— Ясно.
— Теперь в Ново-Калище.
— Попрошу сбавить скорость.
Надо выбрать удобное местечко возле дороги для военнослужащего из девяносто восьмой дивизии. Для человека, которого не существует. По легенде он присел покурить, и Каращенко, шагавший на станцию Ново-Калище, присоединился к нему. Дивизия, оказывается, прибыла недавно. Ходит слух — бросят ее в наступление…
У станции рельсы укатаны, блестят, дорога на «пятачке» хоть и короткая, но живет. Попыхивает паровоз. Здесь, по легенде, Каращенко получил по аттестату продовольствие. Тут же, в очереди, прислушался к разговорам военных с кладовщиком, установил наличие на «пятачке» 227-й дивизии и 13-й бригады морской пехоты. Кроме того, подобрал номера «Известий», «Ленинградской правды» и армейской газеты.
Газеты есть. Они в сумке-планшетке, добросовестно захватанные, помятые, с пятнами дорожной грязи…
Каптерка — в каменном здании, приваленном волной земли. Ни домик ни землянка. У входа сидят на ящиках, свертывают цигарки командированные военные. Два солдата делят паек, рассовывают в вещевые мешки. Запоминай, Каращенко, все запоминай!
— Тушенку дают, — сообщает запыхавшийся капитан, — и крупу…
— Какую крупу?
— Все ту же пшенку. Пшенка — карий глаз. Слыхали такое выражение?
— Карий глаз? Неплохо! Пригодится…
— Генерал говорит, — в тоне капитана звучит зависть, — богатейшая память у вас.
На память вся надежда… Что же я делал дальше? Я «проголосовал» на дороге, очутился в кузове трехтонки, с военными из бригады морской пехоты. Угостил куревом, разговорились. Люди попались болтливые, не удержали военную тайну.
Приморская армия располагает новым оружием — подвижными самоходными баржами. О них и раньше упоминали разные собеседники, а теперь удалось уточнить: на каждой барже двадцатимиллиметровые орудия, а на бортах броня, защищающая от огня мелкокалиберной артиллерии. Стрелять с баржи можно и в воздух. Словом, для десантной операции посудины лучше не придумаешь…

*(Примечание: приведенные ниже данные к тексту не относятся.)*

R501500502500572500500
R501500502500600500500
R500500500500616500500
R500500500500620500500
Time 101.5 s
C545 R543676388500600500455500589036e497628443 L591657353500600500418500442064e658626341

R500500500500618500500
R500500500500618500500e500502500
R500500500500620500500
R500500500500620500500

Я удивился — море ведь у берегов мелкое, базу для барж найти трудно. Мне возразили — в Копорском заливе глубоко. Как раз там они стоят, готовят фрицам гостинец…
Баржи — тоже из легенды. Никаких барж нет, они придуманы, так же как все путешествие агента абвера в районе Ораниенбаума. И однако оно должно быть реальностью для немцев — твердой и неопровержимой.
Настает минута, которую хотелось отдалить. Сейчас время ощущаешь физически: оно железной хваткой стиснуло горло. Он уже пожал руку капитану. Лег на землю, в высокую росистую траву у опушки леса. По легенде, агент абвера Давыдов пробирается к линии фронта долго, с опаской, всю ночь.
Каращенко мнет, гладит мокрую скрипучую траву, вдыхает ее горьковатый запах. Когда-то очень давно он косил такую траву, на исходе ночи, в предрассветном белом тумане…
Теперь пора. Каращенко поднимается, шинель намокла, отяжелела, как того и требовала легенда. Легенда строга. Но она все же позволила проститься с родной землей.
Конечно, и там, за линией фронта, земля не чужая. Но прощался Каращенко здесь, так как путь его отсюда долгий и далекий.
Теперь надо снова забыть, что ты Каращенко Мокий Демьянович. Тебя нет. Даже в большом доме на Литейном твое имя никто не произнесет вслух. Ты, в сущности, раздвоился. В распоряжение абвера вернется Давыдов с весьма ценными данными. А наша контрразведка будет следить за успехами, за сложной судьбой агента по кличке Пограничник, заброшенного в тыл противника.
Проверка идет уже чуть ли не месяц. Фиш и другие начальники заставляли Каращенко повторять отчет устно и письменно, переспрашивали и уточняли, — все искали противоречия.
Особенно донимал гауптман Михель — тощий, как жердь, с холеным лицом, закоренелый соперник Фиша. Фиш верит своему агенту, следовательно, Михель не пожалеет сил, чтобы его очернить.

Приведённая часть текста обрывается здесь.